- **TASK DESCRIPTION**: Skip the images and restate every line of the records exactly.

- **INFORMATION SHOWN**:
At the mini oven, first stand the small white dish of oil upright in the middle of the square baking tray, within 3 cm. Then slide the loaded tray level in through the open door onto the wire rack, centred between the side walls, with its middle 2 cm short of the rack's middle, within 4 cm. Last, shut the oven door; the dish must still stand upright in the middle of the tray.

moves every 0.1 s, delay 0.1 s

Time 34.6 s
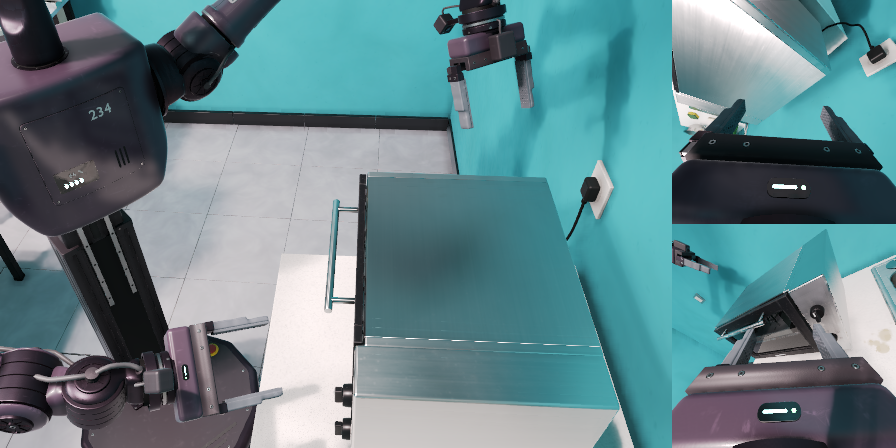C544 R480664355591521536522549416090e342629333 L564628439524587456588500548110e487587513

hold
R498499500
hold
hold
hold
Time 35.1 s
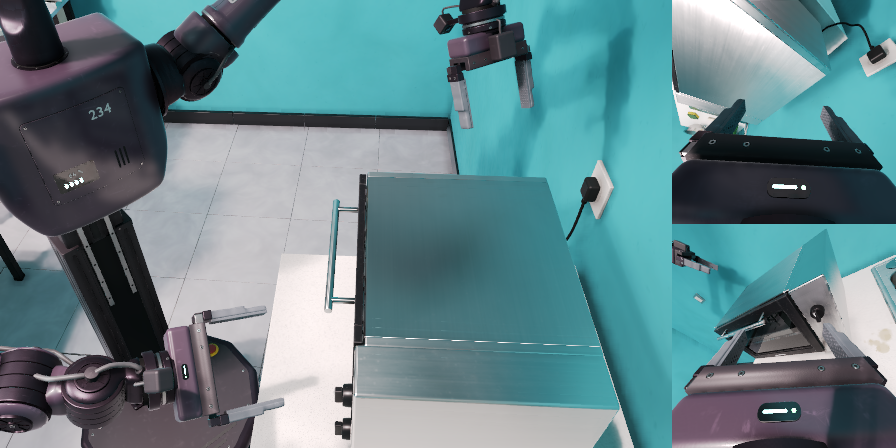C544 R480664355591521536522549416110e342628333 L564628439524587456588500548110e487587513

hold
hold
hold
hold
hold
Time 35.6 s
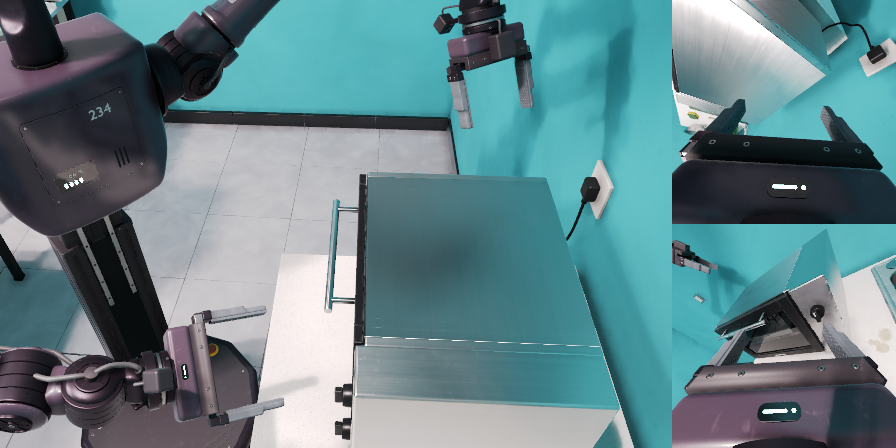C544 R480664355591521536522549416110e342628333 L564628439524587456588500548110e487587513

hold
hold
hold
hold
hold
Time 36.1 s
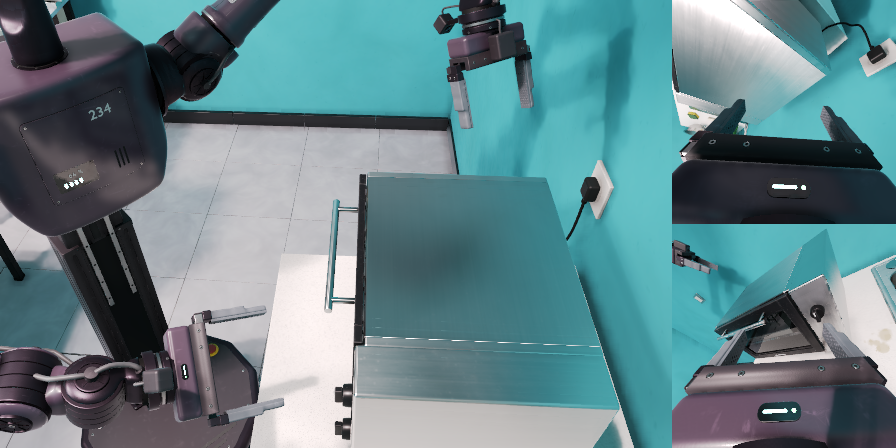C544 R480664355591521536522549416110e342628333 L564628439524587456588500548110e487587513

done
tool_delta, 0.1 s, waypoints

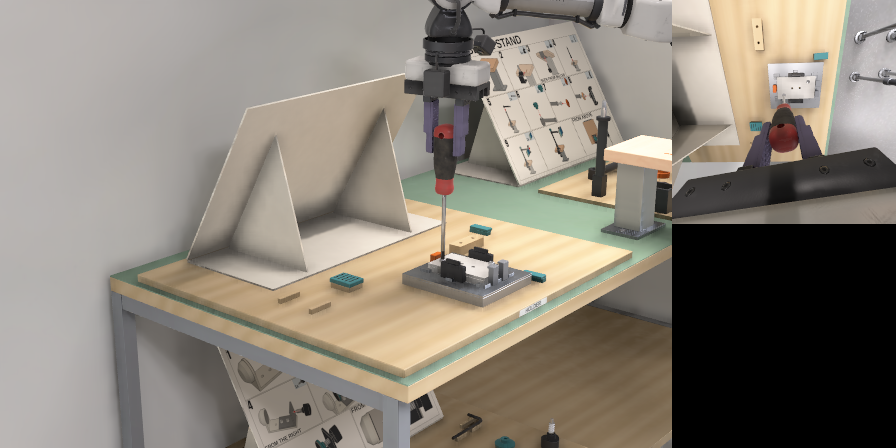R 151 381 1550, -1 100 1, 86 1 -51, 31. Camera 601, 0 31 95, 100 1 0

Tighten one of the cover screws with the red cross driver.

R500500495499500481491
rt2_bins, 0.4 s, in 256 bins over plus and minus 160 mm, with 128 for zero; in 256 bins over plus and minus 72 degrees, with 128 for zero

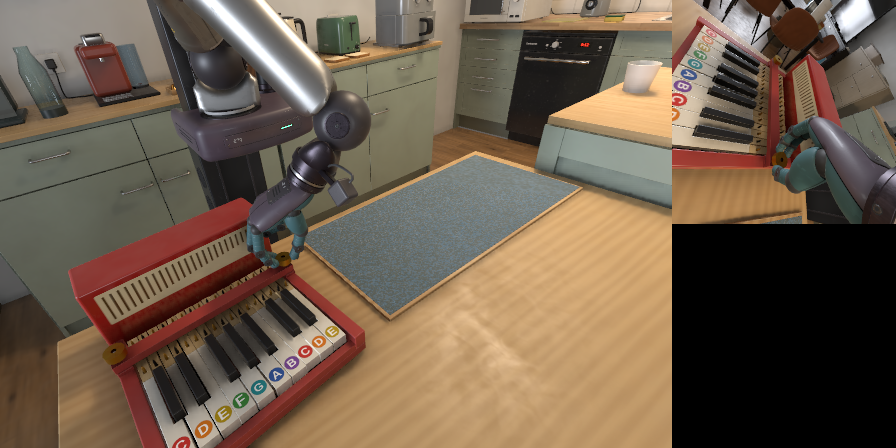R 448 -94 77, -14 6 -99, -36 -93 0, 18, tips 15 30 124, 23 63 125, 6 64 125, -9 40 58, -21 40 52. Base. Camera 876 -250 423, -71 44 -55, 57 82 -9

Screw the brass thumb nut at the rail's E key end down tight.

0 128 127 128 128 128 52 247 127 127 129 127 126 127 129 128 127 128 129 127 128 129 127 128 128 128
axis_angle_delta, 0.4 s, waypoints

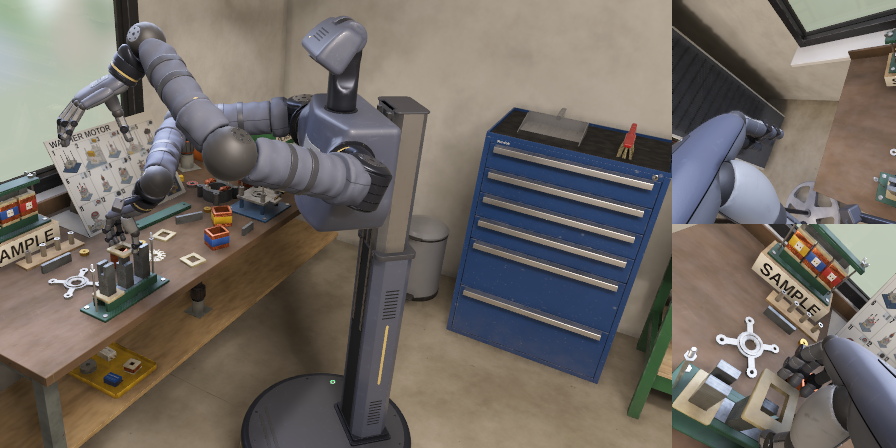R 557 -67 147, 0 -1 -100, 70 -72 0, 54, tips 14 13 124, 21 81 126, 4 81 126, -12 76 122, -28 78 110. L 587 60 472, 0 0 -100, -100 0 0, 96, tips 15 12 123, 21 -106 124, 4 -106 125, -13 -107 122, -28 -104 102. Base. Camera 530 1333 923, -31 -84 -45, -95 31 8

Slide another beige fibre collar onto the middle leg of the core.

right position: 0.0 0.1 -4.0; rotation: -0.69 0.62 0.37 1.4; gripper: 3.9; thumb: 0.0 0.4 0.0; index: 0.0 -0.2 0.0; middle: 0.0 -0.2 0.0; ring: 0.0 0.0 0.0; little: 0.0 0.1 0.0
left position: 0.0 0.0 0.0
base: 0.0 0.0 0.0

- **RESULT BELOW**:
At the mini oven, first stand the small white dish of oil upright in the middle of the square baking tray, within 3 cm. Then slide the loaded tray level in through the open door onto the wire rack, centred between the side walls, with its middle 2 cm short of the rack's middle, within 4 cm. Last, shut the oven door; the dish must still stand upright in the middle of the tray.

moves every 0.1 s, delay 0.1 s

Time 34.6 s
C544 R480664355591521536522549416090e342629333 L564628439524587456588500548110e487587513

hold
R498499500
hold
hold
hold
Time 35.1 s
C544 R480664355591521536522549416110e342628333 L564628439524587456588500548110e487587513

hold
hold
hold
hold
hold
Time 35.6 s
C544 R480664355591521536522549416110e342628333 L564628439524587456588500548110e487587513

hold
hold
hold
hold
hold
Time 36.1 s
C544 R480664355591521536522549416110e342628333 L564628439524587456588500548110e487587513

done
tool_delta, 0.1 s, waypoints

R 151 381 1550, -1 100 1, 86 1 -51, 31. Camera 601, 0 31 95, 100 1 0

Tighten one of the cover screws with the red cross driver.

R500500495499500481491
rt2_bins, 0.4 s, in 256 bins over plus and minus 160 mm, with 128 for zero; in 256 bins over plus and minus 72 degrees, with 128 for zero

R 448 -94 77, -14 6 -99, -36 -93 0, 18, tips 15 30 124, 23 63 125, 6 64 125, -9 40 58, -21 40 52. Base. Camera 876 -250 423, -71 44 -55, 57 82 -9

Screw the brass thumb nut at the rail's E key end down tight.

0 128 127 128 128 128 52 247 127 127 129 127 126 127 129 128 127 128 129 127 128 129 127 128 128 128
axis_angle_delta, 0.4 s, waypoints

R 557 -67 147, 0 -1 -100, 70 -72 0, 54, tips 14 13 124, 21 81 126, 4 81 126, -12 76 122, -28 78 110. L 587 60 472, 0 0 -100, -100 0 0, 96, tips 15 12 123, 21 -106 124, 4 -106 125, -13 -107 122, -28 -104 102. Base. Camera 530 1333 923, -31 -84 -45, -95 31 8

Slide another beige fibre collar onto the middle leg of the core.

right position: 0.0 0.1 -4.0; rotation: -0.69 0.62 0.37 1.4; gripper: 3.9; thumb: 0.0 0.4 0.0; index: 0.0 -0.2 0.0; middle: 0.0 -0.2 0.0; ring: 0.0 0.0 0.0; little: 0.0 0.1 0.0
left position: 0.0 0.0 0.0
base: 0.0 0.0 0.0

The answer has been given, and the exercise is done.